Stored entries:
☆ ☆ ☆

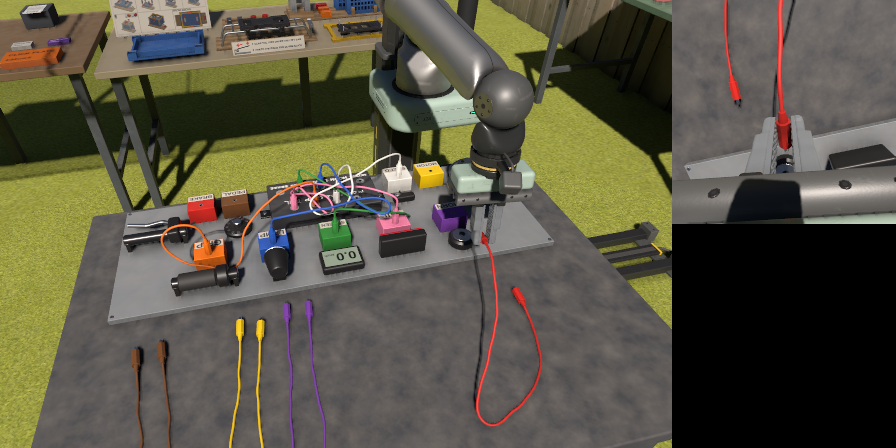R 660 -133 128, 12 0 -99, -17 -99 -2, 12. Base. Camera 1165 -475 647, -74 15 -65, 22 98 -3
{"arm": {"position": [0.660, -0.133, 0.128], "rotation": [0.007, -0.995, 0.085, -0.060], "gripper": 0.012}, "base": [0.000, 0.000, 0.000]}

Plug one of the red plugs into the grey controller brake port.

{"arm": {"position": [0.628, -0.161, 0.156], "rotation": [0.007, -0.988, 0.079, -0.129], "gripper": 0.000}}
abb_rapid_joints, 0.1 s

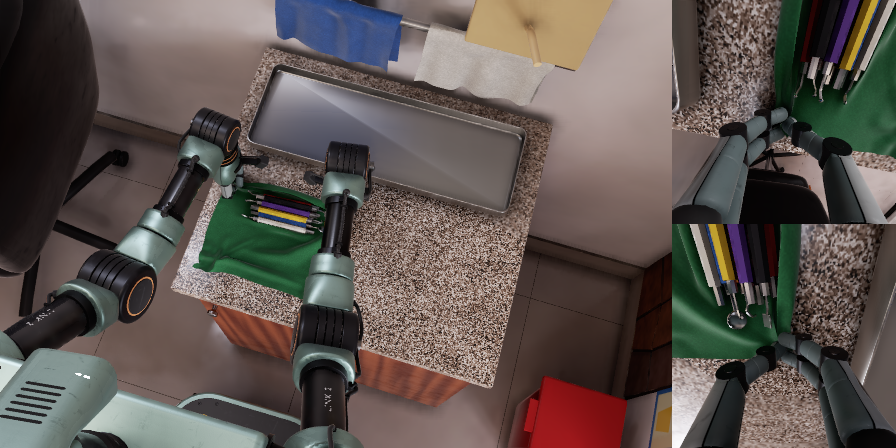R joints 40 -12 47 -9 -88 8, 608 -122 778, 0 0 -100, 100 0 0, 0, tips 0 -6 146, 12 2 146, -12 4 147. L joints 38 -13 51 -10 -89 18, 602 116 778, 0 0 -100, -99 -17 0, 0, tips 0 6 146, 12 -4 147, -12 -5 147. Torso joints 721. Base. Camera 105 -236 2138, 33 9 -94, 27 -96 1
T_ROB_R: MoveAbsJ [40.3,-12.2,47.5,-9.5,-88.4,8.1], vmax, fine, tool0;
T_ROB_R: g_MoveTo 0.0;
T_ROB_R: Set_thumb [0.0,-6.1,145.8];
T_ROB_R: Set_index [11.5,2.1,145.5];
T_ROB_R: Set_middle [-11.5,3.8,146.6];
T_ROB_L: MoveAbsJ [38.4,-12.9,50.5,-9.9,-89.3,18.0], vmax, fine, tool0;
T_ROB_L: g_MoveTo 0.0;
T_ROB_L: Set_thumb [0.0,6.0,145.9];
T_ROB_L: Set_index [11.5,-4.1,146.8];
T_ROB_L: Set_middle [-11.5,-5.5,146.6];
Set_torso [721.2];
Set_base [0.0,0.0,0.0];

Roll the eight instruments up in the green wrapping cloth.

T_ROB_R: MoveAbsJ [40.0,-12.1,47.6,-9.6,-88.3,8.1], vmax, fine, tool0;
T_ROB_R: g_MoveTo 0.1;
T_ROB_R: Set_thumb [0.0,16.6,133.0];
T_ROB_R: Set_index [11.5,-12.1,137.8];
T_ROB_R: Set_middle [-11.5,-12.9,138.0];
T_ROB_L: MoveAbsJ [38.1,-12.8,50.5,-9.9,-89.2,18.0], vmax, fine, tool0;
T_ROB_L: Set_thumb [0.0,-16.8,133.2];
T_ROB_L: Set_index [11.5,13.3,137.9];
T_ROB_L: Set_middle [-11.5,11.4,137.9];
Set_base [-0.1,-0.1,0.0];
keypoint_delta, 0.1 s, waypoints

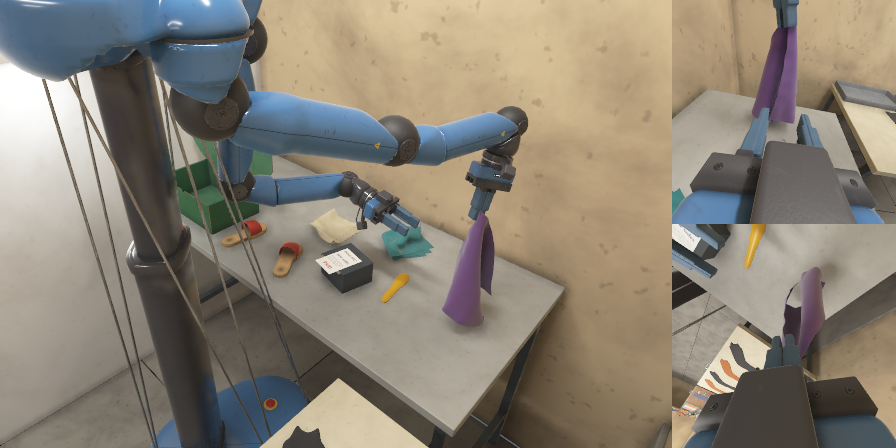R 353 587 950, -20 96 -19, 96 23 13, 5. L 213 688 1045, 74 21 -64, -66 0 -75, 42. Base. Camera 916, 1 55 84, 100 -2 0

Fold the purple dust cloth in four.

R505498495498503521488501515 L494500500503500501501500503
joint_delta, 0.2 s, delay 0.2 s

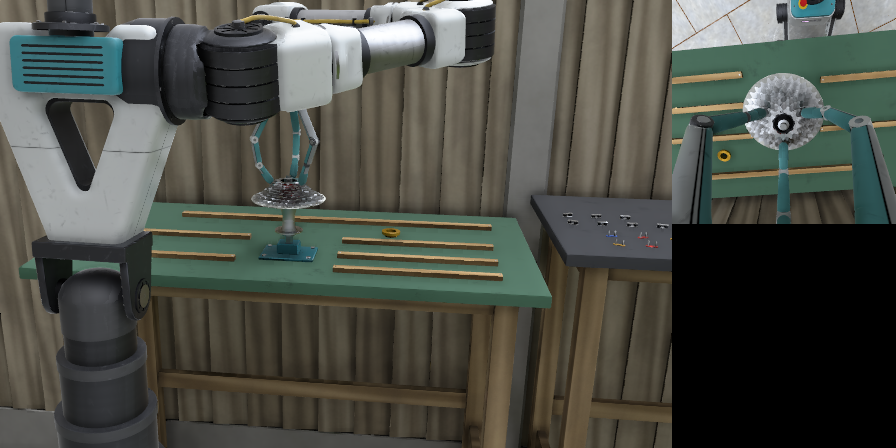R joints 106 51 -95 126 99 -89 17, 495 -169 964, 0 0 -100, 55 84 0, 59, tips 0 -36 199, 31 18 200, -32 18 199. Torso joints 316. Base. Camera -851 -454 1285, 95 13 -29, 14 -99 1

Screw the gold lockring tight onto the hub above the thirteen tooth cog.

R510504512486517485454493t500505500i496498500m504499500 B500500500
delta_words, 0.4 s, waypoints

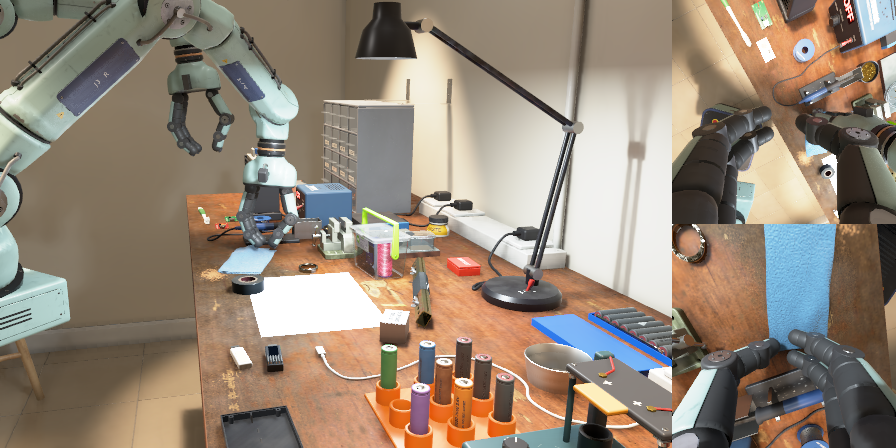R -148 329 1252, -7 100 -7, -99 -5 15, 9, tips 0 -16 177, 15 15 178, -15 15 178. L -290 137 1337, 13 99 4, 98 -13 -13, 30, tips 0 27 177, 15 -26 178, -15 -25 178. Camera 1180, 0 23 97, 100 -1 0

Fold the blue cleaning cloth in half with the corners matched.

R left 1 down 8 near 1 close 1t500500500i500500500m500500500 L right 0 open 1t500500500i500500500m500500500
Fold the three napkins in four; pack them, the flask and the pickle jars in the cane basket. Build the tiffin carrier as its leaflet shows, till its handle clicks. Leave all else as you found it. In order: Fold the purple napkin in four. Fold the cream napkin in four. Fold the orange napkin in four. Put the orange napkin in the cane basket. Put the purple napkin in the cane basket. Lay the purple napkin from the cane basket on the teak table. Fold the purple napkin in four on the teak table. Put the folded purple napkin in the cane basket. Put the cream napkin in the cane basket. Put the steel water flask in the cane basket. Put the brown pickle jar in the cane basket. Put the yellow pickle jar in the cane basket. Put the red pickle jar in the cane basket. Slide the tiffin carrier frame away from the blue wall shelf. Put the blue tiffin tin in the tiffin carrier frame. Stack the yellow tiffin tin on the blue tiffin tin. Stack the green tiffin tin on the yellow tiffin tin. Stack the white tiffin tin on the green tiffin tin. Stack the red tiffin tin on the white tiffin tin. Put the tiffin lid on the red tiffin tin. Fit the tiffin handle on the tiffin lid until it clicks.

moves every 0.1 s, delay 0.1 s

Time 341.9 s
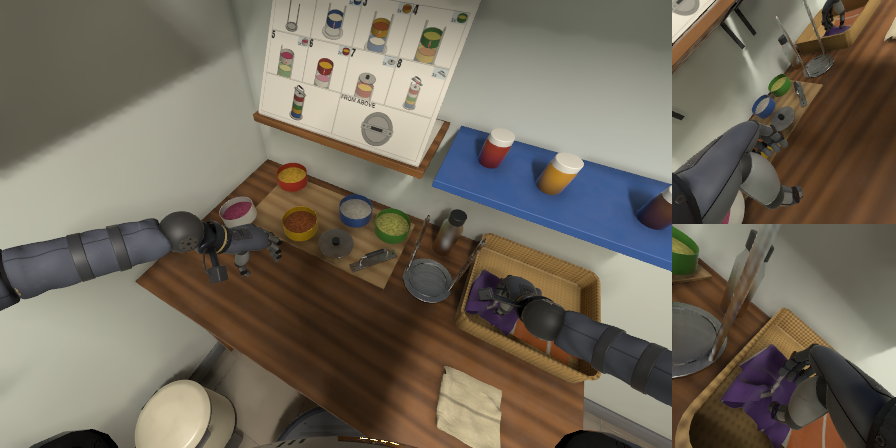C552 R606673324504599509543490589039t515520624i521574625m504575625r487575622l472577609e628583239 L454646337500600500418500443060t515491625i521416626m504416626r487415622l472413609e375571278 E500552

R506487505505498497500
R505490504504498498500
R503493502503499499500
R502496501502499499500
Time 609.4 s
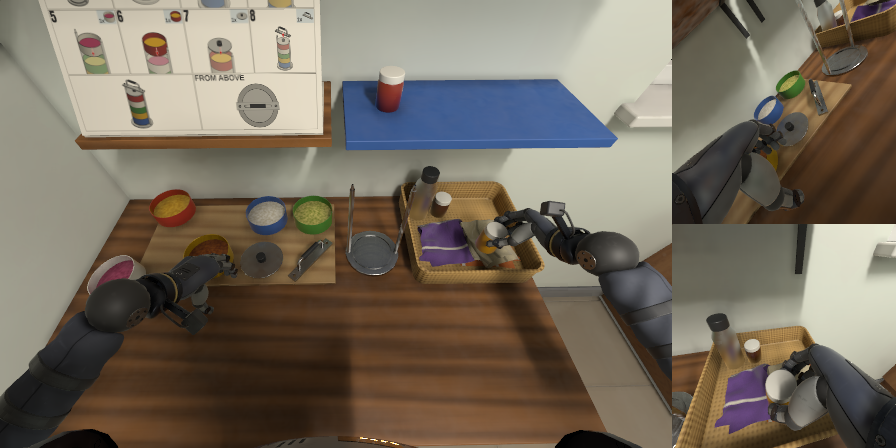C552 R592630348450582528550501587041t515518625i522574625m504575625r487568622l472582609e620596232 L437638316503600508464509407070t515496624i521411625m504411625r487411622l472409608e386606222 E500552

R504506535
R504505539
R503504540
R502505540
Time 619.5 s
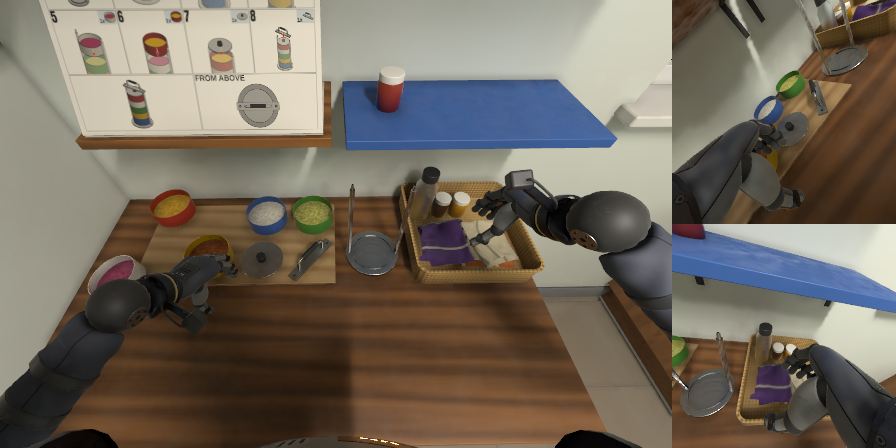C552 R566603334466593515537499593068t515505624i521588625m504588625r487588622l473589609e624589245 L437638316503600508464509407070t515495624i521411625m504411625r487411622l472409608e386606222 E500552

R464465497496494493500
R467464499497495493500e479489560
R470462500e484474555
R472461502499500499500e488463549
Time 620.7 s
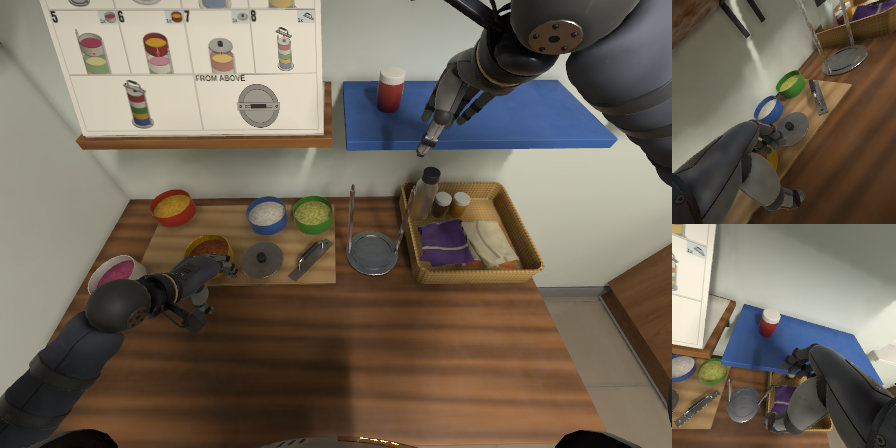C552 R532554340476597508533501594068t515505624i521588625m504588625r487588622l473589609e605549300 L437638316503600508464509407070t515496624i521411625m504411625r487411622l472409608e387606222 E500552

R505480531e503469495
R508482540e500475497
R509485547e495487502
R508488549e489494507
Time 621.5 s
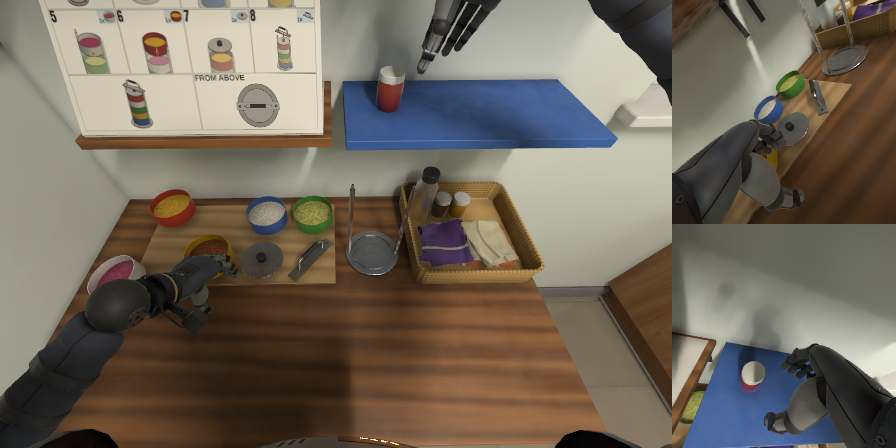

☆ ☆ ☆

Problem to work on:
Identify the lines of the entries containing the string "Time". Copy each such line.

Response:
Time 341.9 s
Time 609.4 s
Time 619.5 s
Time 620.7 s
Time 621.5 s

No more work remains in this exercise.